Русский диверсант - читать онлайн книгу. Автор: Сергей Михеенков cтр.№ 46

читать книги онлайн бесплатно
 
 

Онлайн книга - Русский диверсант | Автор книги - Сергей Михеенков

Cтраница 46
читать онлайн книги бесплатно

— Что ж, Георгий Алексеевич, — сказал ему его начальник штаба, бывший подполковник РККА, а ныне поручик РОА Владимир Максимович Турчин, — все верно: туман-то — черный. Помните, вы размышляли по поводу магии слова? Что слово, произнесенное не единожды, имеет способность материализовываться. Как материализуется заклинание, проклятие и тому подобное. Похоже, вы правы.

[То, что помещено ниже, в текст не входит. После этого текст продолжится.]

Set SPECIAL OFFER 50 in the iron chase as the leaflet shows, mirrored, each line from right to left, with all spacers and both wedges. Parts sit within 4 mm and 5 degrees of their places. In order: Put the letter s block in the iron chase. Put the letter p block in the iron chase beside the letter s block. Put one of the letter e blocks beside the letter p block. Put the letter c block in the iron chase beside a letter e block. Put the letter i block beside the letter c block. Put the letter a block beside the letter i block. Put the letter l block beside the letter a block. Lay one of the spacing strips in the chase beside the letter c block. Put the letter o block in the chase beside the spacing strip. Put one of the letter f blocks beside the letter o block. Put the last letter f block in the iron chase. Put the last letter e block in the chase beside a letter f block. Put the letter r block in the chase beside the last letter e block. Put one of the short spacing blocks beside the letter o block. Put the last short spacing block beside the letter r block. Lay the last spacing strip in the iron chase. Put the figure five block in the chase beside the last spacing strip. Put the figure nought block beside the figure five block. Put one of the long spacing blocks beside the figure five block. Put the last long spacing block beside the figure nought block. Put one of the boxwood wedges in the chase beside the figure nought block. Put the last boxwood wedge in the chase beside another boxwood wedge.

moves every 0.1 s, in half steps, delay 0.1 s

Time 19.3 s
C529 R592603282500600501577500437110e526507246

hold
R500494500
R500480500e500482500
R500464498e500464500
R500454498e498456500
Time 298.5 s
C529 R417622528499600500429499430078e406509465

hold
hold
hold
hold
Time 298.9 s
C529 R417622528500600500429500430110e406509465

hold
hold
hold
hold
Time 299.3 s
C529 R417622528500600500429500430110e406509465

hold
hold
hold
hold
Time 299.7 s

— Просто их фюрер — болван! Самонадеянный болван! Чего, кстати, не скажешь о Сталине. Только болван и только самонадеянный немец умудрится сделать из одного фронта два. Как будто специально для того, чтобы погубить и своих солдат, и великую идею, и еще миллионы ни в чем не повинных. Которые в это время просто оказались рядом. Он решил воевать одновременно с большевизмом и с русским народом! Болван! Налейте мне еще! Лейте, лейте полный, я все равно сегодня не опьянею.

Но Турчин замирал с бутылкой в руке.

— А Белая гвардия, господин поручик, — говорил он, глядя Радовскому прямо в глаза, — разве не воевала на два фронта? С большевиками и с народом одновременно. Из-за чего и продула Россию!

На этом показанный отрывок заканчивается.